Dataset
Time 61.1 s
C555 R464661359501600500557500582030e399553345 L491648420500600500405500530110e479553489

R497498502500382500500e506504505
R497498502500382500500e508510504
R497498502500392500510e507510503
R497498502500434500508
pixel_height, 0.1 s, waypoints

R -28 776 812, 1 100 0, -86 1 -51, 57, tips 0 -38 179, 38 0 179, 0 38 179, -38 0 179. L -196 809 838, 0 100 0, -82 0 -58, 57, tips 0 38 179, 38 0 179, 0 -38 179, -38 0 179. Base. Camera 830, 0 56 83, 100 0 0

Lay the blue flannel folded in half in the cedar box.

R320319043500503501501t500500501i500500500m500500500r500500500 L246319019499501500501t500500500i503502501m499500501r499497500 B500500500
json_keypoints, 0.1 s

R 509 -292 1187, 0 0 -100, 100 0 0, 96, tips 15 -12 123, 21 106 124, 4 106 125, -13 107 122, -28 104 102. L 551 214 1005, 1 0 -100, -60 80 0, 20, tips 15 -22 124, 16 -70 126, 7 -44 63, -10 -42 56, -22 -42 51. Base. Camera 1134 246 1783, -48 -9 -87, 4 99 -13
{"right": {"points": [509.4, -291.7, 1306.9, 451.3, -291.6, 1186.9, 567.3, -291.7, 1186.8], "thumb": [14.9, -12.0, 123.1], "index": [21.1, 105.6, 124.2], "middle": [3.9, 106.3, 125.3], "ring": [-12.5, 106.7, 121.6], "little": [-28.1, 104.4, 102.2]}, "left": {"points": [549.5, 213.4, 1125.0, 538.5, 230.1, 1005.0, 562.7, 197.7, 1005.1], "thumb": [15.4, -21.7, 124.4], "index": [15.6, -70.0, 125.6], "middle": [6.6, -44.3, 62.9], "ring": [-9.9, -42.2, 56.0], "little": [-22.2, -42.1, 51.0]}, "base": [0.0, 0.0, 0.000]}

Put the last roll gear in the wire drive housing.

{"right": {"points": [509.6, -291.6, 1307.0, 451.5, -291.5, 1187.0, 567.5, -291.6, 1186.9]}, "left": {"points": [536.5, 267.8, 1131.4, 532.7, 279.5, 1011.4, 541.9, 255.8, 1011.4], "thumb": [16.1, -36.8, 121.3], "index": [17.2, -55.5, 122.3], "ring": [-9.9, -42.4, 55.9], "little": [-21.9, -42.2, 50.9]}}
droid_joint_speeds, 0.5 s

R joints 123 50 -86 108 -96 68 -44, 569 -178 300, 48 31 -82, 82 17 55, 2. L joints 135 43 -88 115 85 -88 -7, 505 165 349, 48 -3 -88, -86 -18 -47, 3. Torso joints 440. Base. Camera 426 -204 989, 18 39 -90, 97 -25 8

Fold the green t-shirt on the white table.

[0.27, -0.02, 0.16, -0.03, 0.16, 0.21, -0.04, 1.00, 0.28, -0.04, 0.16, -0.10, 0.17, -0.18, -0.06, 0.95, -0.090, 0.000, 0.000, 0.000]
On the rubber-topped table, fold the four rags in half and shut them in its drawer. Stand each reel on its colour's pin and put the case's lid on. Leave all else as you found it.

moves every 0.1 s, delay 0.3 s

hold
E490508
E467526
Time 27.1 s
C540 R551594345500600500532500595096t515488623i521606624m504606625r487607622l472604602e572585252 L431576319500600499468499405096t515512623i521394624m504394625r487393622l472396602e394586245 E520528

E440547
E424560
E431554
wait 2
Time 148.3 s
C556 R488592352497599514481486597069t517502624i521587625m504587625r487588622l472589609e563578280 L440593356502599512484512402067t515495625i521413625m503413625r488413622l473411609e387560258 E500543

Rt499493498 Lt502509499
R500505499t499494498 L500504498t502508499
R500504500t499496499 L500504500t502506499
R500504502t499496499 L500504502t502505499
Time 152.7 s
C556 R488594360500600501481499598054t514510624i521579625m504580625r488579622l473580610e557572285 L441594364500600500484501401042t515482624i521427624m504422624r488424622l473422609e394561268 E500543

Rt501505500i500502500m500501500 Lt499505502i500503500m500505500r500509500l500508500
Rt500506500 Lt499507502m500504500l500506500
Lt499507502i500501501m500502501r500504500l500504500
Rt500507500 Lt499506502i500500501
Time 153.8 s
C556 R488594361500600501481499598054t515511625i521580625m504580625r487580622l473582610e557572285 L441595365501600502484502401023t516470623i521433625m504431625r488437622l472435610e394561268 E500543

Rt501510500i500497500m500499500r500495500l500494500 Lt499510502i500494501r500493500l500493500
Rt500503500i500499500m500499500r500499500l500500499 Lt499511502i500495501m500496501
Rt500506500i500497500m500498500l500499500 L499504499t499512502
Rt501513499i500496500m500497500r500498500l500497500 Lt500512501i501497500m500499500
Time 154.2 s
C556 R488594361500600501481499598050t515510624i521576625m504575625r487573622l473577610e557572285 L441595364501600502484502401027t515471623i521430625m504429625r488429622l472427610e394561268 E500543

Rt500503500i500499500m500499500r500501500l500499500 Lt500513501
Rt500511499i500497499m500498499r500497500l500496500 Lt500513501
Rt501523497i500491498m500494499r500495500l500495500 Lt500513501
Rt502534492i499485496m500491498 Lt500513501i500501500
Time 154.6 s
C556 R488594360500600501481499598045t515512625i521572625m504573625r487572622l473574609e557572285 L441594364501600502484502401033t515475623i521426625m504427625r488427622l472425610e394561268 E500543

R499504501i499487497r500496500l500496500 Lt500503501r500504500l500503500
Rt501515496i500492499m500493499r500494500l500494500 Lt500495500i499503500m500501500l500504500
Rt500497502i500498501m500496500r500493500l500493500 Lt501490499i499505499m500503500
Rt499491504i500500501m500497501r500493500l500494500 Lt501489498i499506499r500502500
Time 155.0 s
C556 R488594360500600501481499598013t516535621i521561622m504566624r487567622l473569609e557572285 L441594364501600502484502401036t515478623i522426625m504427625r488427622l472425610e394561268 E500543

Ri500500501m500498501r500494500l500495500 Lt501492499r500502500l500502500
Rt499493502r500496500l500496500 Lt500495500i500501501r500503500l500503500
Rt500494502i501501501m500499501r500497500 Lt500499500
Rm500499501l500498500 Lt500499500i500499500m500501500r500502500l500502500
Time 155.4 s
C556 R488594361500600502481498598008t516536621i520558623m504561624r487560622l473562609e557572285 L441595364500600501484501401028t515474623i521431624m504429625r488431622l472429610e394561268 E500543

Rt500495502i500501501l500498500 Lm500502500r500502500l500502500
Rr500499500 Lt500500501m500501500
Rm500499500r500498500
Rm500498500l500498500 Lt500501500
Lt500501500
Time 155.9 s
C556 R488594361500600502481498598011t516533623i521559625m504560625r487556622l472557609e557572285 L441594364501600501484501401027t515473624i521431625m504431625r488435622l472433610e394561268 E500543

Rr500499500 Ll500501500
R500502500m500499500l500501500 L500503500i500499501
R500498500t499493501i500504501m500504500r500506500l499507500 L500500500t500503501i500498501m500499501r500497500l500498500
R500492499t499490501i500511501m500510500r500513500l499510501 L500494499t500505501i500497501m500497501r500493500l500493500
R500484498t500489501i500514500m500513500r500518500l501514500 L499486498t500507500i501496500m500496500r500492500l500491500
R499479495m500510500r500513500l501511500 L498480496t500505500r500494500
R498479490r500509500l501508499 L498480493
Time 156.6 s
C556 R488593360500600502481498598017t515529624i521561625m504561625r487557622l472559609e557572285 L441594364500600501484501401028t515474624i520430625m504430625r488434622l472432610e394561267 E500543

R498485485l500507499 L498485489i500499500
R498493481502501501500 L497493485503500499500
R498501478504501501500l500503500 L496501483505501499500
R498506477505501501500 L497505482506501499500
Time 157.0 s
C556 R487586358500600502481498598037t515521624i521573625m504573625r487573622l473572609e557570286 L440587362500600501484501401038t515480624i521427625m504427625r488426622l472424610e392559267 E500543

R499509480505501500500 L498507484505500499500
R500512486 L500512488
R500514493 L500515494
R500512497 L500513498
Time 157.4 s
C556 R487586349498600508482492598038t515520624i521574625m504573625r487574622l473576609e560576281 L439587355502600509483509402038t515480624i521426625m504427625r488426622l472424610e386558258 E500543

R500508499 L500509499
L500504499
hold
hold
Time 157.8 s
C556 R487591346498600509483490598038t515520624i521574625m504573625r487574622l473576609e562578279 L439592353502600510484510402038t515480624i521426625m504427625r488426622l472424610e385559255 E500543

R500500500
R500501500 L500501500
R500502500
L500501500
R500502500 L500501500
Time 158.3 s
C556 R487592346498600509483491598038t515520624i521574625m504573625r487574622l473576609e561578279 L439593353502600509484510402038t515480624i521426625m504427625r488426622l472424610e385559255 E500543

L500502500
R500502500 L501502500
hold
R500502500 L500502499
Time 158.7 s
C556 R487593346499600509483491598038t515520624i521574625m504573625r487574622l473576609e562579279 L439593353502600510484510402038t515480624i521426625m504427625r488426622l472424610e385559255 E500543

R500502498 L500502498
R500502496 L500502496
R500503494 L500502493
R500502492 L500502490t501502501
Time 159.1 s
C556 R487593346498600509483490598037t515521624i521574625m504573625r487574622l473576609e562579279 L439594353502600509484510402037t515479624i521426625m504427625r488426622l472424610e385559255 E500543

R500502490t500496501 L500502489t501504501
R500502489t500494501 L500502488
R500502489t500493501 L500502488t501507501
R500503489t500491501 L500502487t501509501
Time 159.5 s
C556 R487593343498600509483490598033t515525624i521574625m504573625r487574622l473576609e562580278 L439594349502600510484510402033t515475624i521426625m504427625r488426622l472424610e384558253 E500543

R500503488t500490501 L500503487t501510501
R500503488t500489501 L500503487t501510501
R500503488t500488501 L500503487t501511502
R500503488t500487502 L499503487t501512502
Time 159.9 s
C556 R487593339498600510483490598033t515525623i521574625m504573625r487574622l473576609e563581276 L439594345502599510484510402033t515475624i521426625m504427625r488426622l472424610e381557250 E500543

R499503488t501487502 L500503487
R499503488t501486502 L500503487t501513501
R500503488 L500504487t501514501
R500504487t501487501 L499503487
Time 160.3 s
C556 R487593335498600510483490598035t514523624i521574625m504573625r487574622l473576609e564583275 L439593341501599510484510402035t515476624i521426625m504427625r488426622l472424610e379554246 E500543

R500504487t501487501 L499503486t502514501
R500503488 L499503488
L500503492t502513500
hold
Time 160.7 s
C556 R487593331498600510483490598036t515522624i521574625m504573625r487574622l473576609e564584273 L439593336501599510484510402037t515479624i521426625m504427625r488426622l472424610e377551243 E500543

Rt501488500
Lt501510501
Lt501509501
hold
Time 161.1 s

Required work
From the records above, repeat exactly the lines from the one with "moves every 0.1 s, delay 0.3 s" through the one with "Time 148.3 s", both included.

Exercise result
moves every 0.1 s, delay 0.3 s

hold
E490508
E467526
Time 27.1 s
C540 R551594345500600500532500595096t515488623i521606624m504606625r487607622l472604602e572585252 L431576319500600499468499405096t515512623i521394624m504394625r487393622l472396602e394586245 E520528

E440547
E424560
E431554
wait 2
Time 148.3 s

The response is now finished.